Depending on who you ask, screamo is either a hardcore subgenre or its own thing, a unique subculture that only overlaps with hardcore the same way that, say, death metal sometimes does. LA's Knumears have the scrambling, seething sincerity of true screamo, but you can tell they come down on the hardcore side when "Untilted" ends with a reckless intent-to-harm mosh part. The song is less than two minutes long, and it's already a crazy downhill rush before that part. But when the slower riff comes in, it might be enough to make you reflexively spinkick a hole in your drywall. [From Directions, out now on Run For Cover.]
Rainswept - "Front Line" (Feat. Short Fuse)
Rainswept are from Italy, but they're so consumed with the style of American hardcore from the '90s that this song opens with a sample of a newscaster talking about the Rodney King verdict. That's fucking ridiculous! It's pure cosplay! Presumably, Italy has its own outrages, and some of them might've even taken place within the past quarter-century. On the other hand, though, super-angry '90s hardcore is fucking awesome, and this is an especially ugly take on it. Both the bass tone and the snare sound should frankly be illegal under international law (complimentary). [From Winter Promo 2026, out now on Cruzade.]
Screaming Fist - "Gotas"
Most of the people who revive early-'80s hardcore sounds tend to forget a very important thing: The best of that stuff was made by kids who grew up on a steady radio diet of Ted Nugent and Van Halen before they found Bad Brains. Their music was catchy. That's one of the reasons that Restraining Order stand out so much; they never forget that part of the recipe. Oakland's Screaming Fist don't sound anything remotely like Restraining Order, but they remember it, too. This is some righteously breakneck music that sounds like surfing on a tidal wave of sludge, but in the fun way. [From Santa Plaga EP, out now on Convulse.]
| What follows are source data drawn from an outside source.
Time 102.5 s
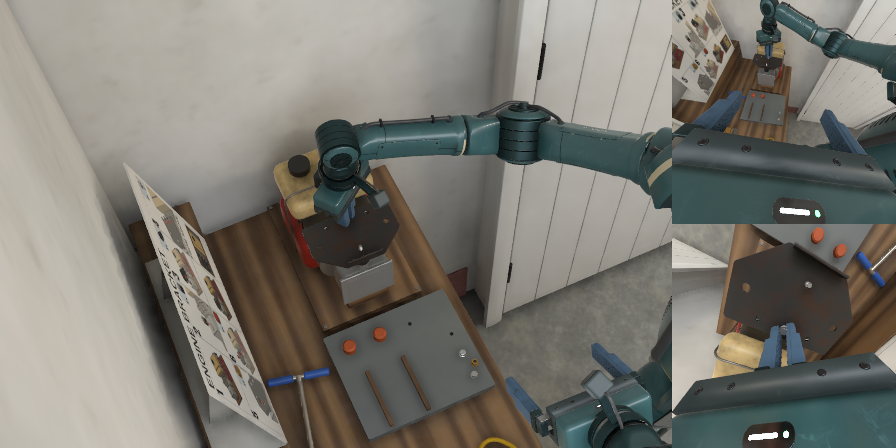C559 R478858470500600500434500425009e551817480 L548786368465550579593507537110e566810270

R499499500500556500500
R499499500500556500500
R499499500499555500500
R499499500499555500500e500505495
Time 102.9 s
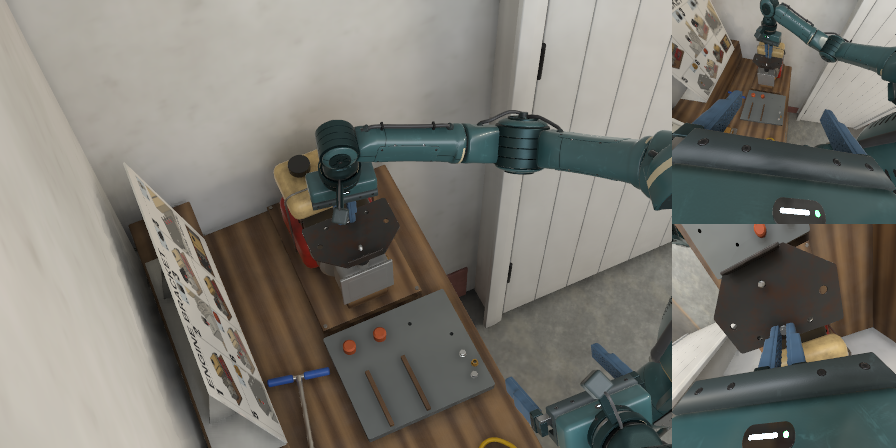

Stand Tall - "Blind To The Truth"
For reasons that will be obvious to anyone who has ever seen me in person, I am predisposed toward liking a band called Stand Tall. But that's not why this Bay Area straight-edge crew is here. They're here because this song packs in all these different musical ideas without ever diverging from the anthemic format. I love all the little riffs and grooves that find their way into this track. They're also here because singer Justin Vela sounds like a rabid cocker spaniel general giving the Patton speech to a battalion of other rabid cocker spaniels. [From Line Of Defense: A Straight Edge Hardcore Compilation, out now on From Within.]